Our study has several limitations. First, the prospective study had a limited sample size due to its single-center design. However, the results of the prospective study were reproduced in the larger retrospective study which showed similar results. We did not compare the dynamic GFR with methods of measuring GFR such as inulin clearance or iohexol clearance which were not available. Assessment of mGFR may have improved the accuracy of the assessment of GFR, mainly since it is not affected by tubular secretion of creatinine (as is the creatinine clearance). However, measurement of urinary clearance of these markers requires adequate urine production, and measurement of plasma clearance requires estimates of the volume of distribution, which can be difficult to estimate in the edematous states which are prevalent in ICU patients. Although the D3C accurately modelled the creatinine course and CKD-EPI two days after cessation, the bias between urinary creatinine clearance and D3C was still substantial, which may be explained by muscle wasting which affects creatinine-based equations such as the D3C. Although correction for muscle wasting using clinically obtained CT-scans with the CRAFT equation reduced this bias, some disagreement remained between the 4-h creatinine clearance and the calculated creatinine clearance using the D3C and CRAFT equations. One explanation is that these equations should be specifically updated with data from ICU patients. However, it is also likely that part of the residual discrepancy is based on collection errors of urine production, as even small collection errors of 20–50 ml may significantly affect the measured creatinine clearance in patients with a limited urine production. Finally there was time between CT-scan and cessation of CRRT, which may have affected the accuracy of the CRAFT equation, since body composition may have changed.

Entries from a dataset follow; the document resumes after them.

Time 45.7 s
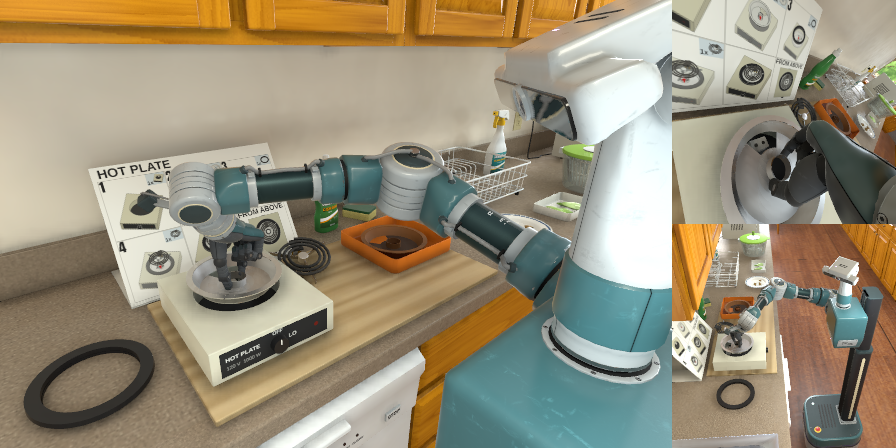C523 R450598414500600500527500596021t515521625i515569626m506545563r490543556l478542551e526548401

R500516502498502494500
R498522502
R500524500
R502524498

In the future, integrated diagnostics may increasingly support physicians in their work. As clinically obtained CT-scans become increasingly available, particularly in the ICU, the CRAFT equation can automatically provide a creatinine-based estimate of renal function corrected for the patient’ s actual muscle mass. In addition, laboratory systems will also be able to detect rapid changes in serum creatinine concentrations over time and could subsequently switch from GFR estimation equations based on stable serum creatinine concentrations to those based on dynamic creatinine concentrations. Future studies may provide data on whether the D3C and CRAFT can actually improve quality of care and clinical outcome in a cost effective manner.

In conclusion, the D3C can be used to accurately model the creatinine levels after CRRT cessation without the need for urine collection. The CRAFT equation can be used to correct for muscle wasting if a CT-scan is available. These equations are promising tools for clinicians to advance decisions about drug dosing and reinitiation of CRRT immediately after cessation of CRRT.